28º Texto: a expedição de Martim Afonso de Sousa e
as bases econômicas da colonização
A
expedição que viria colonizar o Brasil foi organizada sob e com a interferência
do rei português D. João III, que passou a ser conhecido como O Colonizador,
buscando, portanto, ocupar as terras oficialmente. Foi comandada por Martim
Afonso de Sousa e contava com cinco embarcações – um galeão, duas caravelas e
duas naus – e mais de 400 pessoas à bordo.
Durante
a viagem ao Brasil, os portugueses combateram e capturaram alguns navios
franceses em águas brasileiras, bem como exploraram o rio da Prata, no sul do
continente americano. Sabemos que a exploração desse rio foi um dos principais
motivos da viagem de Martim Afonso de Sousa, já que se acreditava ser o Prata
um dos caminhos para as regiões ricas em metais preciosos da América andina.
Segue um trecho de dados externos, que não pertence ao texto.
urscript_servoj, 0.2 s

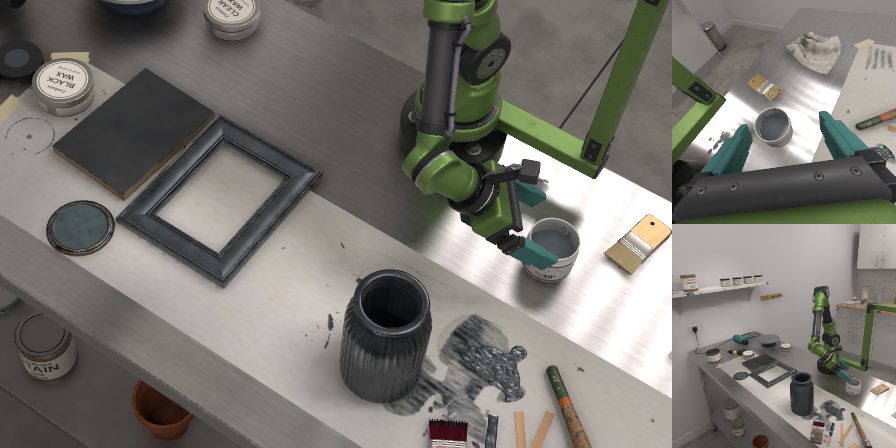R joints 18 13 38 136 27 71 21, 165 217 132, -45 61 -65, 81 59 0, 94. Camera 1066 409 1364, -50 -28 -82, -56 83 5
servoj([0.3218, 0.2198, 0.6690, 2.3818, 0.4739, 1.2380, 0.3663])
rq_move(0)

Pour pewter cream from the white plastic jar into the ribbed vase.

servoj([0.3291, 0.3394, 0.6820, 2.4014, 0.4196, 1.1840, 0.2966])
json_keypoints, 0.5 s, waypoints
Cerca de um ano depois de sua partida de Portugal, Martim Afonso de Sousa
fundou, em janeiro de 1532, a vila de São Vicente, o primeiro núcleo efetivo
dos portugueses no Brasil.
Martim
Afonso chegou à colônia com poderes judiciais sobre os demais homens que
auxiliariam na colonização, bem como sobre os nativos e portugueses que
habitavam o Brasil. Também ficou sob sua responsabilidade a missão de criar
cargos judiciários e administrativos, necessários para o processo de
colonização, e iniciar a distribuição de terras entre os colonizadores.
Ao
redor da vila fundada por Martim Afonso de Sousa foram se organizando os
primeiros engenhos de açúcar – base econômica do início da colonização.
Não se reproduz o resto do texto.